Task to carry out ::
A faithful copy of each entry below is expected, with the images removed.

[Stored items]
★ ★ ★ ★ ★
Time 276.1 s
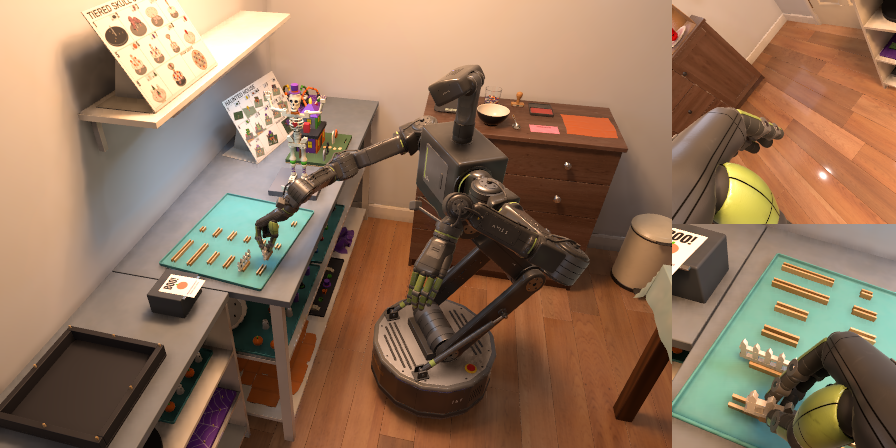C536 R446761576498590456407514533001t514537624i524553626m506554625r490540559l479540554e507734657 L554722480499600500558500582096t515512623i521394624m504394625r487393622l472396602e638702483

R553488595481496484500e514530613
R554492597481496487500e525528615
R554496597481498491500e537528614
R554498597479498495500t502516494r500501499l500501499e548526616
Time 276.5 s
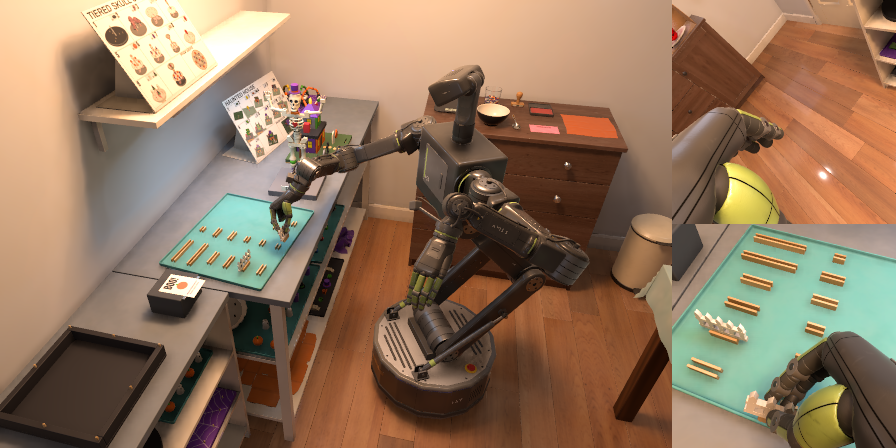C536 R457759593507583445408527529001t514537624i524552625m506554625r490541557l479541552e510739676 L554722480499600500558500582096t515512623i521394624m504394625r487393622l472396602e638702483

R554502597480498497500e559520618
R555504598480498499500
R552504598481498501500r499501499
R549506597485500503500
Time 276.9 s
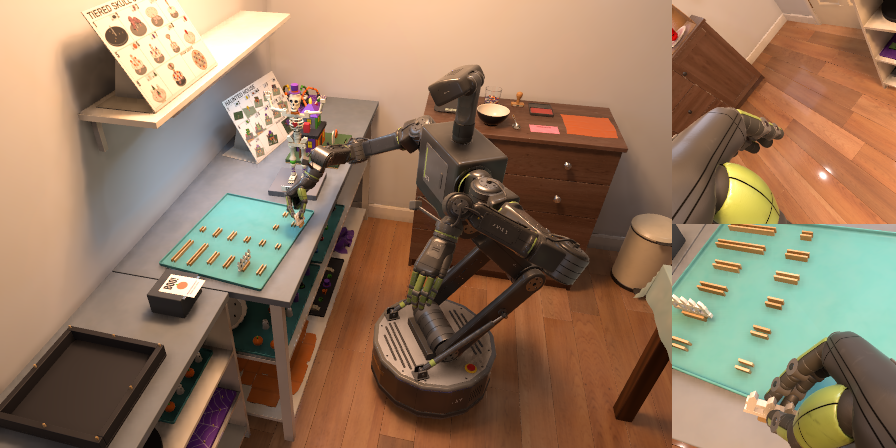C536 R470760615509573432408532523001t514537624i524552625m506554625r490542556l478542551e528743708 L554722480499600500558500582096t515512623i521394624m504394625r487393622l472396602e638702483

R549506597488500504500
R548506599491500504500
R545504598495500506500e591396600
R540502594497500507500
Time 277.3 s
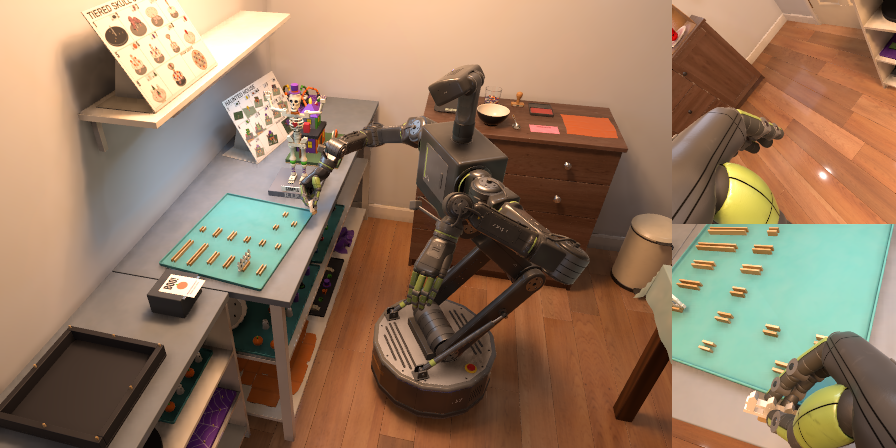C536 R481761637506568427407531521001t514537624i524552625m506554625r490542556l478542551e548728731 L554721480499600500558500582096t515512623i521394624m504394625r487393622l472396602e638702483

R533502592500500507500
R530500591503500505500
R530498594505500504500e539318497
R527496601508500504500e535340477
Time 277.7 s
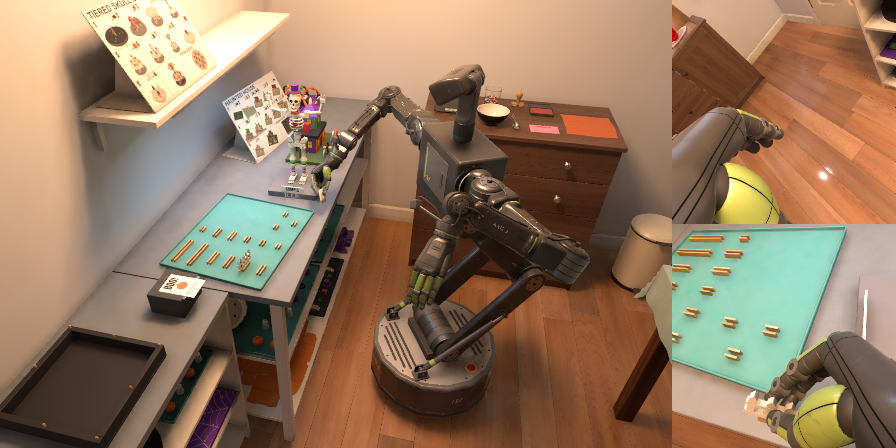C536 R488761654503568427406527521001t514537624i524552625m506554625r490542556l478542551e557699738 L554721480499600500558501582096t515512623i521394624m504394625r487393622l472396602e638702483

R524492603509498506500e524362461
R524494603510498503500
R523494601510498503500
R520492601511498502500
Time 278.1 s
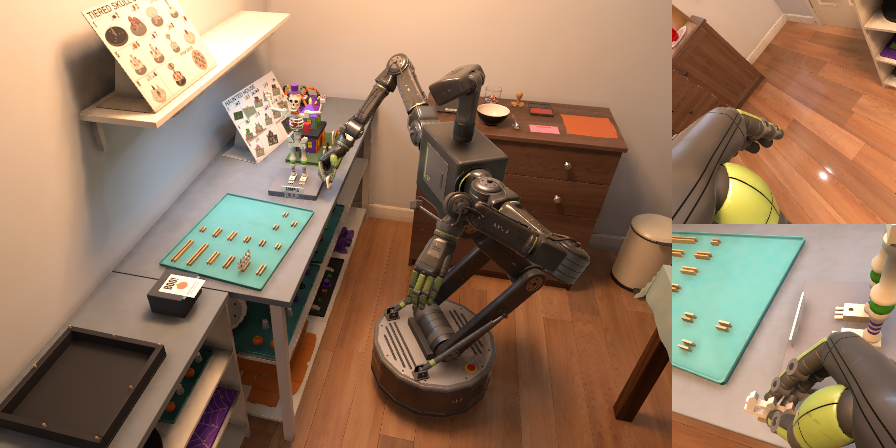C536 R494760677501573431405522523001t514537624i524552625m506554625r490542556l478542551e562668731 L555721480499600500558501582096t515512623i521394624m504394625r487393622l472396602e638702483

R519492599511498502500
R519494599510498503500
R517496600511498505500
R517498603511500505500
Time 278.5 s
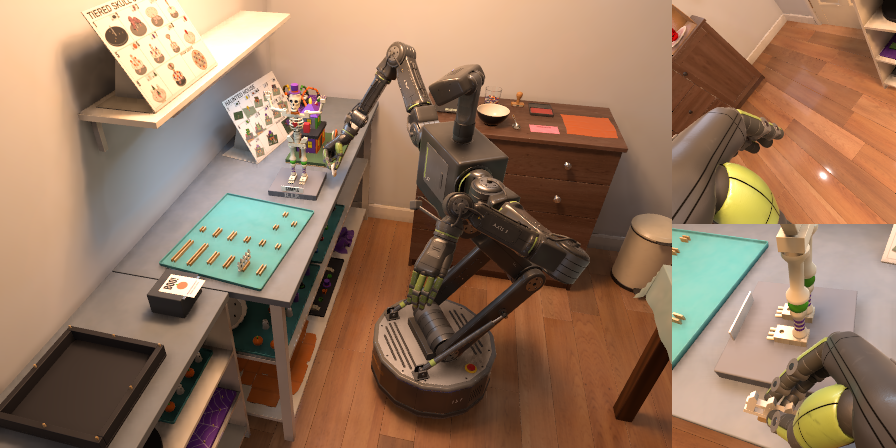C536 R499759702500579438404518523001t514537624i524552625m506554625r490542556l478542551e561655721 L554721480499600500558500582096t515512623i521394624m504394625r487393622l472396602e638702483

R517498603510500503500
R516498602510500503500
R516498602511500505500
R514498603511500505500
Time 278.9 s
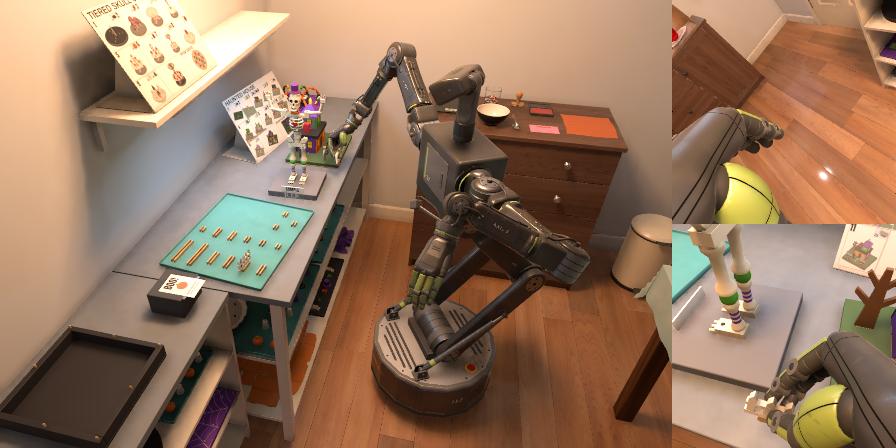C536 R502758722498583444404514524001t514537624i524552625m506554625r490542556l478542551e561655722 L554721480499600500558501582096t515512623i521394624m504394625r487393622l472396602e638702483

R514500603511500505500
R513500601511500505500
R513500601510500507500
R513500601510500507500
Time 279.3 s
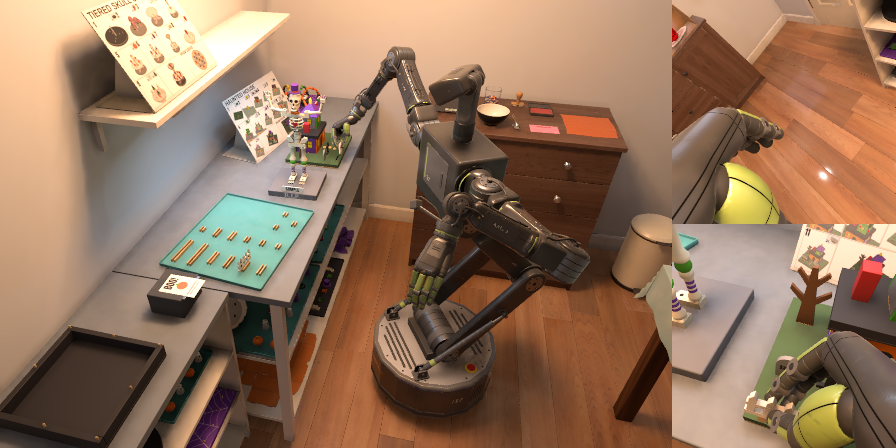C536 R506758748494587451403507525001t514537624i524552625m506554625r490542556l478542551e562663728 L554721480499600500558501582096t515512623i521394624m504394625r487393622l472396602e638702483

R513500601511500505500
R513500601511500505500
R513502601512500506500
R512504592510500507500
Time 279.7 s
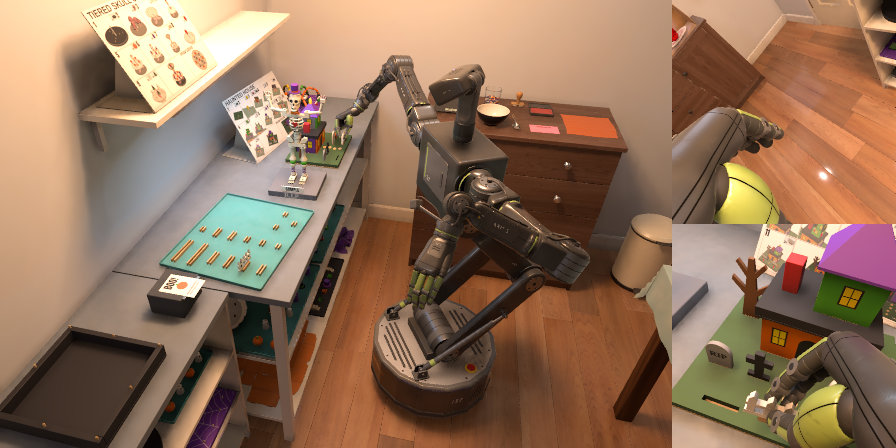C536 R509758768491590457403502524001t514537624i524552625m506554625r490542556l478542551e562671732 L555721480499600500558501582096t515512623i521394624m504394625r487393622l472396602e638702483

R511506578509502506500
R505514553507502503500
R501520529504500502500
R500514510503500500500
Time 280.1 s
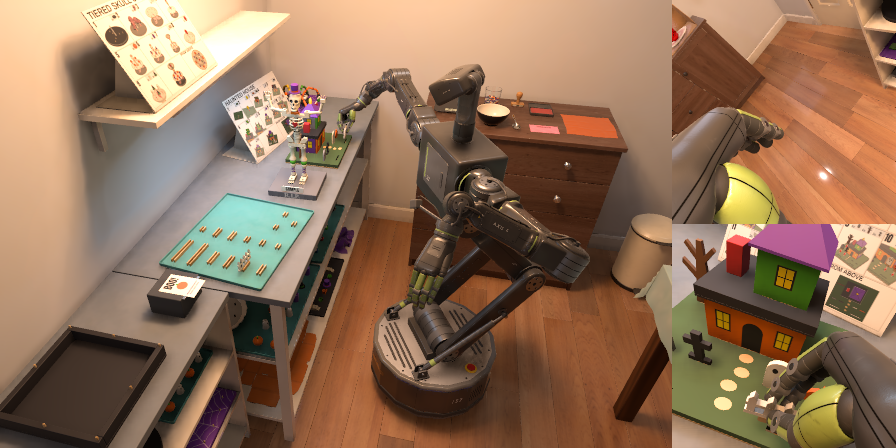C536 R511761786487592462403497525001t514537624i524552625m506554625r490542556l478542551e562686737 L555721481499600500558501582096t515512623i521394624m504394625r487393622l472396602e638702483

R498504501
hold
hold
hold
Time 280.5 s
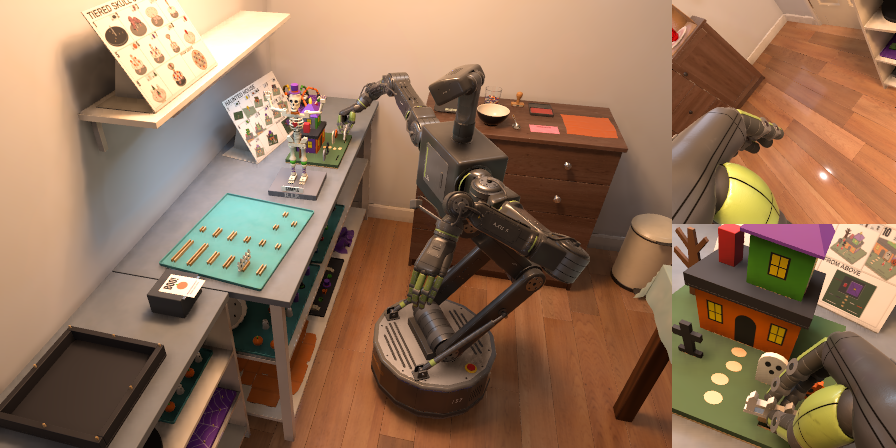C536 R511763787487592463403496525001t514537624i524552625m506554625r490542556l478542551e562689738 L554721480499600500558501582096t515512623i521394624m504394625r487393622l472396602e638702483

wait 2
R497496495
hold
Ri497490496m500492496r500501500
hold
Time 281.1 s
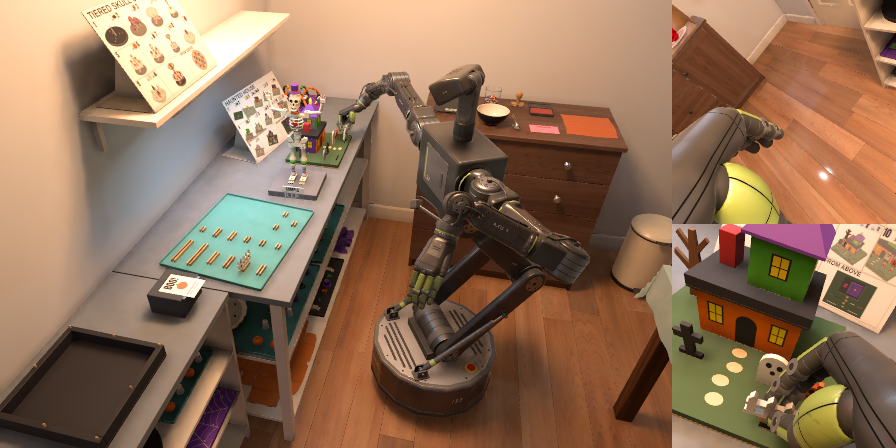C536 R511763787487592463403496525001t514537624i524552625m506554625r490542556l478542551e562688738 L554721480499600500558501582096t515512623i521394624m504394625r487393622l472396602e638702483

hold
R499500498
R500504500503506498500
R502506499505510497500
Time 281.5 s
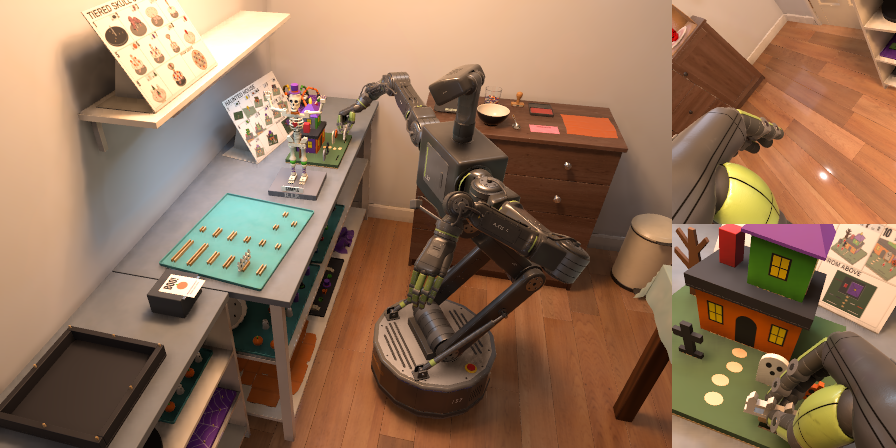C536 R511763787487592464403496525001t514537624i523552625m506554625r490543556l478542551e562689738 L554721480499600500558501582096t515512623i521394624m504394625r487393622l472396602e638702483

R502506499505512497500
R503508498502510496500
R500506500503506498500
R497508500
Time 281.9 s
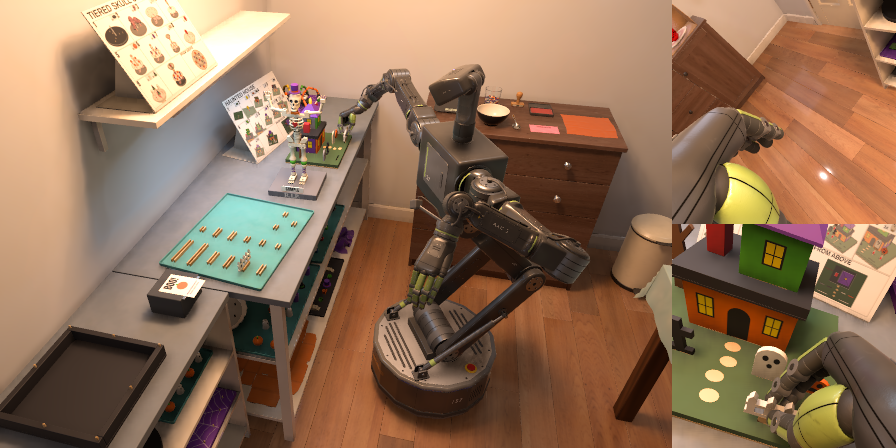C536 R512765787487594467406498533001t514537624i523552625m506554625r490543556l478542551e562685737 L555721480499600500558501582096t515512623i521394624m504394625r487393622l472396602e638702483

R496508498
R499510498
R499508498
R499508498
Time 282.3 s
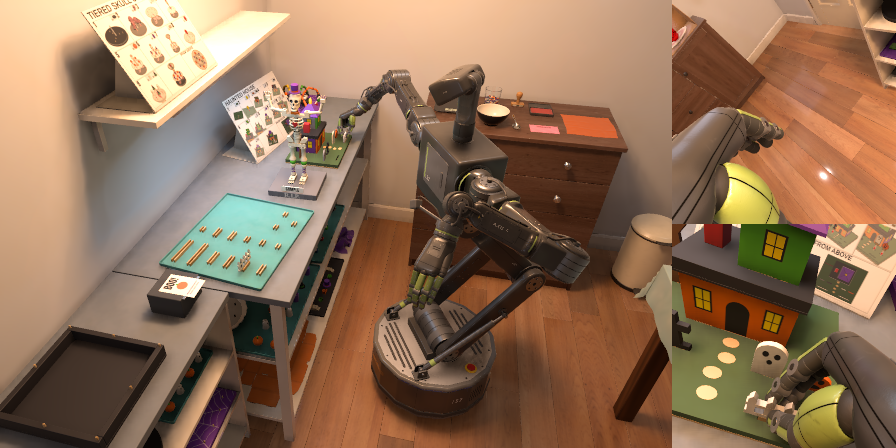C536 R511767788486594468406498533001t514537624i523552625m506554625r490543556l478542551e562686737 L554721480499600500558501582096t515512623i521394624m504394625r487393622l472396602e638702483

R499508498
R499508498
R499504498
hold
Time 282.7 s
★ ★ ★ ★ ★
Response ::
Time 276.1 s
C536 R446761576498590456407514533001t514537624i524553626m506554625r490540559l479540554e507734657 L554722480499600500558500582096t515512623i521394624m504394625r487393622l472396602e638702483

R553488595481496484500e514530613
R554492597481496487500e525528615
R554496597481498491500e537528614
R554498597479498495500t502516494r500501499l500501499e548526616
Time 276.5 s
C536 R457759593507583445408527529001t514537624i524552625m506554625r490541557l479541552e510739676 L554722480499600500558500582096t515512623i521394624m504394625r487393622l472396602e638702483

R554502597480498497500e559520618
R555504598480498499500
R552504598481498501500r499501499
R549506597485500503500
Time 276.9 s
C536 R470760615509573432408532523001t514537624i524552625m506554625r490542556l478542551e528743708 L554722480499600500558500582096t515512623i521394624m504394625r487393622l472396602e638702483

R549506597488500504500
R548506599491500504500
R545504598495500506500e591396600
R540502594497500507500
Time 277.3 s
C536 R481761637506568427407531521001t514537624i524552625m506554625r490542556l478542551e548728731 L554721480499600500558500582096t515512623i521394624m504394625r487393622l472396602e638702483

R533502592500500507500
R530500591503500505500
R530498594505500504500e539318497
R527496601508500504500e535340477
Time 277.7 s
C536 R488761654503568427406527521001t514537624i524552625m506554625r490542556l478542551e557699738 L554721480499600500558501582096t515512623i521394624m504394625r487393622l472396602e638702483

R524492603509498506500e524362461
R524494603510498503500
R523494601510498503500
R520492601511498502500
Time 278.1 s
C536 R494760677501573431405522523001t514537624i524552625m506554625r490542556l478542551e562668731 L555721480499600500558501582096t515512623i521394624m504394625r487393622l472396602e638702483

R519492599511498502500
R519494599510498503500
R517496600511498505500
R517498603511500505500
Time 278.5 s
C536 R499759702500579438404518523001t514537624i524552625m506554625r490542556l478542551e561655721 L554721480499600500558500582096t515512623i521394624m504394625r487393622l472396602e638702483

R517498603510500503500
R516498602510500503500
R516498602511500505500
R514498603511500505500
Time 278.9 s
C536 R502758722498583444404514524001t514537624i524552625m506554625r490542556l478542551e561655722 L554721480499600500558501582096t515512623i521394624m504394625r487393622l472396602e638702483

R514500603511500505500
R513500601511500505500
R513500601510500507500
R513500601510500507500
Time 279.3 s
C536 R506758748494587451403507525001t514537624i524552625m506554625r490542556l478542551e562663728 L554721480499600500558501582096t515512623i521394624m504394625r487393622l472396602e638702483

R513500601511500505500
R513500601511500505500
R513502601512500506500
R512504592510500507500
Time 279.7 s
C536 R509758768491590457403502524001t514537624i524552625m506554625r490542556l478542551e562671732 L555721480499600500558501582096t515512623i521394624m504394625r487393622l472396602e638702483

R511506578509502506500
R505514553507502503500
R501520529504500502500
R500514510503500500500
Time 280.1 s
C536 R511761786487592462403497525001t514537624i524552625m506554625r490542556l478542551e562686737 L555721481499600500558501582096t515512623i521394624m504394625r487393622l472396602e638702483

R498504501
hold
hold
hold
Time 280.5 s
C536 R511763787487592463403496525001t514537624i524552625m506554625r490542556l478542551e562689738 L554721480499600500558501582096t515512623i521394624m504394625r487393622l472396602e638702483

wait 2
R497496495
hold
Ri497490496m500492496r500501500
hold
Time 281.1 s
C536 R511763787487592463403496525001t514537624i524552625m506554625r490542556l478542551e562688738 L554721480499600500558501582096t515512623i521394624m504394625r487393622l472396602e638702483

hold
R499500498
R500504500503506498500
R502506499505510497500
Time 281.5 s
C536 R511763787487592464403496525001t514537624i523552625m506554625r490543556l478542551e562689738 L554721480499600500558501582096t515512623i521394624m504394625r487393622l472396602e638702483

R502506499505512497500
R503508498502510496500
R500506500503506498500
R497508500
Time 281.9 s
C536 R512765787487594467406498533001t514537624i523552625m506554625r490543556l478542551e562685737 L555721480499600500558501582096t515512623i521394624m504394625r487393622l472396602e638702483

R496508498
R499510498
R499508498
R499508498
Time 282.3 s
C536 R511767788486594468406498533001t514537624i523552625m506554625r490543556l478542551e562686737 L554721480499600500558501582096t515512623i521394624m504394625r487393622l472396602e638702483

R499508498
R499508498
R499504498
hold
Time 282.7 s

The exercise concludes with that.